Will enough Republicans turn on Trump to impeach him? The conventional wisdom says no, but conditions can change quickly in politics. If Trump’s popularity plummets to the point that a significant number of congressional Republicans actually fear losing their own seats in 2018, anything is possible. 

Meanwhile, deeper reforms are needed to correct the failures that allowed a lying blowhard like Trump to become president in the first place, and that have facilitated lying by so many presidents, public officials, and corporations before him. Starting again with my own profession, the American press must return to first principles. It must remember why it’s the only institution whose independence is explicitly protected in the Bill of Rights: not only because democracy is impossible without the people’s informed consent, but because power corrupts, and only a skeptical and probing press can keep the powerful in check. That adversarial spirit, leavened with fairness, should animate the journalism practiced by all news outlets, no matter who is in the Oval Office. 

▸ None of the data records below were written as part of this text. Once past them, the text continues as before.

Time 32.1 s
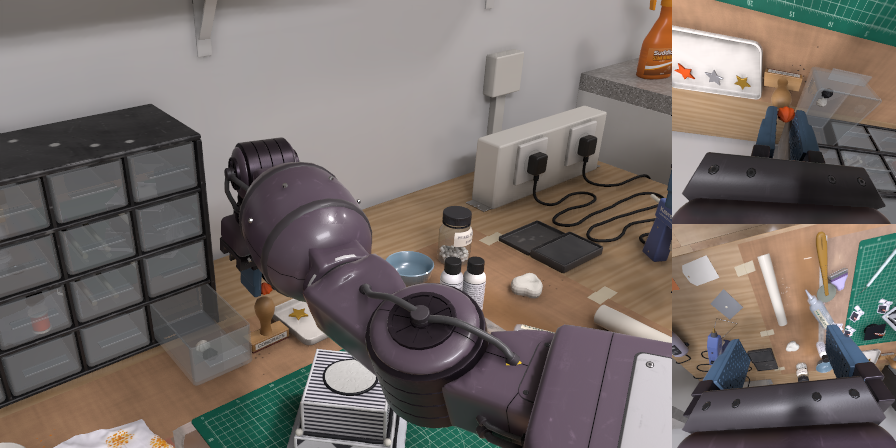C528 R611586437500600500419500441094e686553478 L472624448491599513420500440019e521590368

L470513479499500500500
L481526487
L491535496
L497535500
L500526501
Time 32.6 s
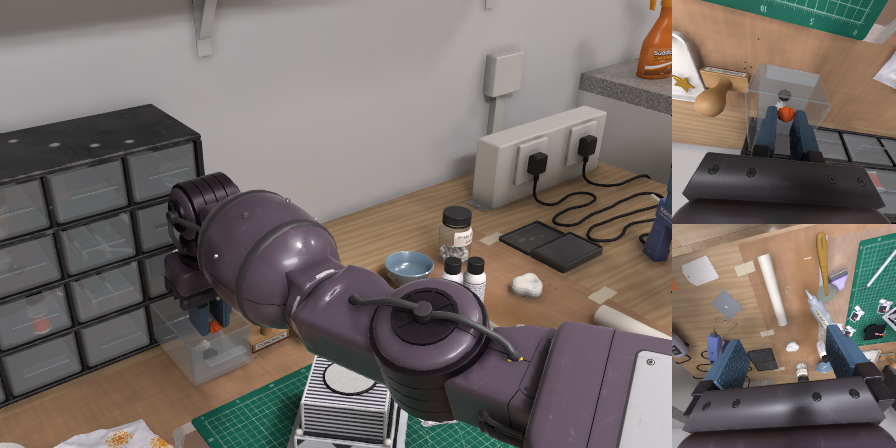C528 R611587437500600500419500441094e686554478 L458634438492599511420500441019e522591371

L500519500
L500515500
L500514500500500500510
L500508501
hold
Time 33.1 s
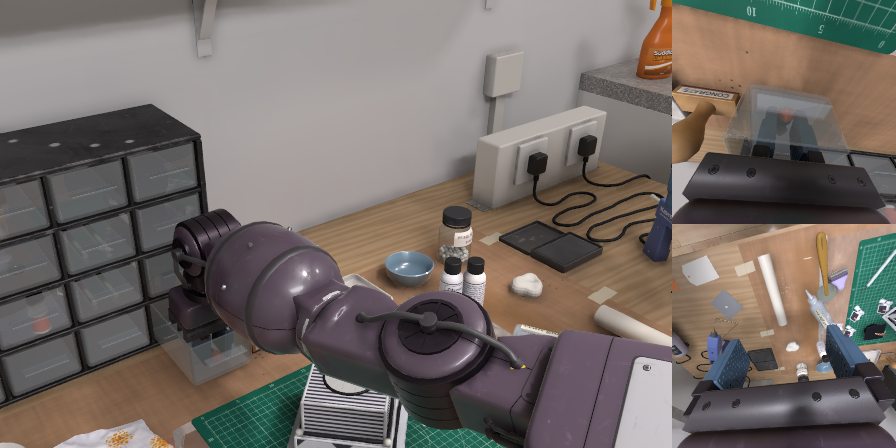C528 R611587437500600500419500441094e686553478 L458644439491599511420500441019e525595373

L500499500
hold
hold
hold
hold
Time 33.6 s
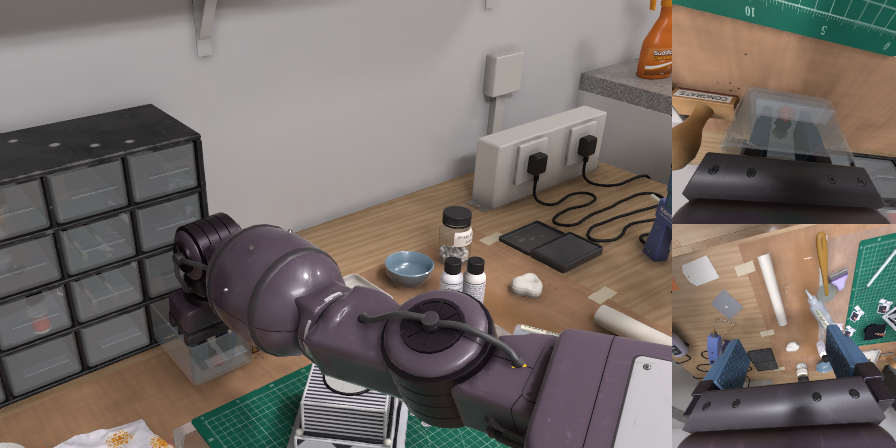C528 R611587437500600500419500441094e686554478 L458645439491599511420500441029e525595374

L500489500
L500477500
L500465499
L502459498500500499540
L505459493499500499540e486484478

And it must be applied just as vigorously to corporations, which have lied at least as often and as destructively as have public officials. The dirty little secret is that, historically, advertising-dependent news organizations have been very reluctant to expose corporate wrongdoing. Of the first 90 Pulitzer Prizes awarded for public-service journalism, only “a handful” primarily involved corporate abuses of power, wrote Florence Graves, founding director of the Schuster Institute for Investigative Journalism at Brandeis University. That must change.

Returning to first principles requires the reform of both journalistic practice and government policy. Much more investigative reporting is needed, which in turn demands increased funding—so journalists can do the deep digging that unearths scandal—as well as increased courage from news executives, who must stand firm in the face of inevitable counterattacks from the powerful companies and individuals being investigated. Daily news coverage would improve immeasurably if Congress restored the public-service obligations of radio and TV stations. Those stations use airwaves that are public property, so the people’s representatives should ensure that those airwaves serve the public good. 

Citizens should demand all of this and more, and they can also help make news coverage better by paying for the journalism they consume. The rise of the Internet has spread the pernicious belief that one need not pay for journalism. Revenues have fallen accordingly, triggering cuts in newsroom budgets, staff, and ambition. So, please, pay your fair share—especially for independent media outlets that have been doing the kind of watchdog journalism that a healthy democracy requires (including, yes, The Nation).

“Nothing is more terrible than ignorance in action,” wrote Goethe. If the media-enabled rise of the habitually dishonest, manifestly unqualified Donald Trump to the Oval Office proves anything, it’s that you do get what you pay for in life. Pay nothing for journalism, and that’s the kind of journalism you’ll get—a faint shadow of what the founders envisioned, and an open invitation for rogues and killers to do their worst.